Les débats sur Twitter sont houleux à ce sujet.

Pour faire court, je m'étonne toujours quand je vois des collectifs de "précaires" (je mets des guillemets car je définis le sens du mot tel que je l'utilise 2 paragraphes plus bas) défendre les postes de demi-ATER (que je vois bêtement comme une aberration), ou se battre contre la limitation de la durée des thèses.

Généralement, assez rapidement, on me fait comprendre que je suis un néo-libéral macroniste à tendance fascisante. Comme le débat sur twitter est souvent complexe, de par la nature même de ce réseau, et encore plus aujourd'hui dans un climat un peu tendu d'indignation quasi-permanente à tous propos, je voudrais profiter du fait que ce blog existe toujours pour poser au calme quelques éléments (au moins, en un sens, je suis chez moi).

 

Tout d'abord, entendons-nous bien sur la définition de "précaire": je ne vais ici parler que des doctorants non financés spécifiquement pour leur travail de thèse (et qui ne sont par ailleurs pas en poste par exemple dans l'Education Nationale). Ce terme s'applique également à tous les personnels en post-formation sur des contrats CDD (post-doctorat, ATER post-thèse, ingénieur d'études ou de recherches etc), même si ici le propos sera axé sur des problèmes concernant les doctorants. Je trouve personnellement abusif de définir un doctorant financé comme "précaire": il est bien évidemment en CDD, puisque financé pendant la durée de sa formation, à ce stade non achevée, et dont la durée normale est de 3 ans.

Enchaînons donc avec la durée des thèses: depuis 2006 au moins (mais probablement bien avant, j'ai la flemme de remonter le temps), il est écrit dans l'arrêté" La préparation du doctorat s'effectue, en règle générale, en 3 ans.

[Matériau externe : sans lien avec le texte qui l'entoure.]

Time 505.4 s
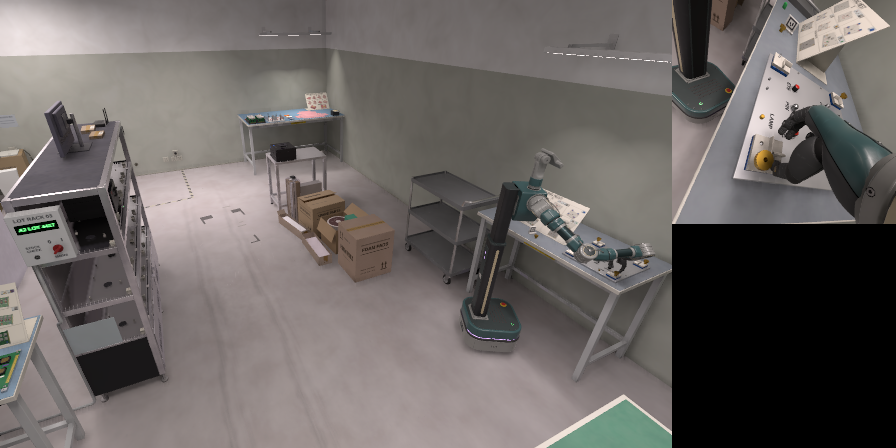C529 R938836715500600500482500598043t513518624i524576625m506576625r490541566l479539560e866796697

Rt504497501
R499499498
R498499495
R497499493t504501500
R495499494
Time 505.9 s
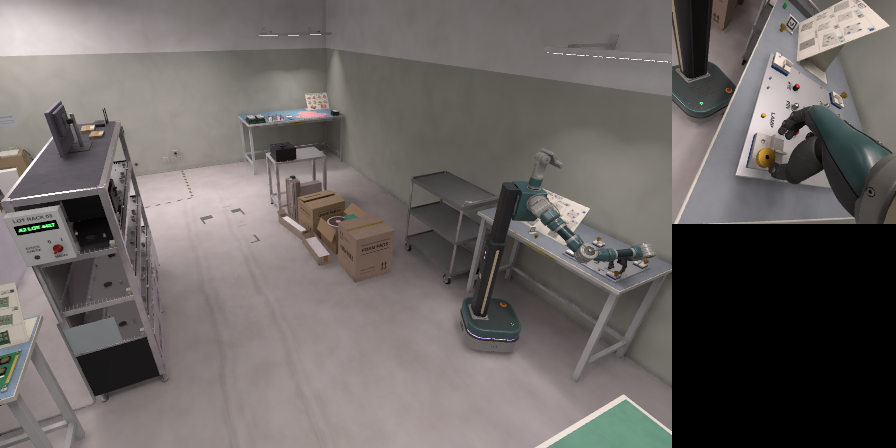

Des dérogations peuvent être accordées, par le chef d'établissement, sur proposition du directeur de l'école doctorale et après avis du directeur de thèse et du conseil de l'école doctorale, sur demande motivée du candidat. La liste des bénéficiaires de dérogation est présentée chaque année au conseil scientifique". La durée moyenne des thèses (toutes disciplines confondues) étant de 4 ans, il est probable que l'arrêté n'ait jamais vraiment été appliqué, en tout cas dans sa partie "administrative".

L'arrêté de 2016 se veut plus spécifique: "La préparation du doctorat, au sein de l'école doctorale, s'effectue en règle générale en trois ans en équivalent temps plein consacré à la recherche. Dans les autres cas, la durée de préparation du doctorat peut être au plus de six ans.
Des prolongations annuelles peuvent être accordées à titre dérogatoire par le chef d'établissement, sur proposition du directeur de thèse et après avis du comité de suivi et du directeur d'école doctorale, sur demande motivée du doctorant. La liste des bénéficiaires de ces dérogations est présentée chaque année au conseil de l'école doctorale et transmise à la commission de la recherche du conseil académique ou à l'instance qui en tient lieu dans les établissements concernés."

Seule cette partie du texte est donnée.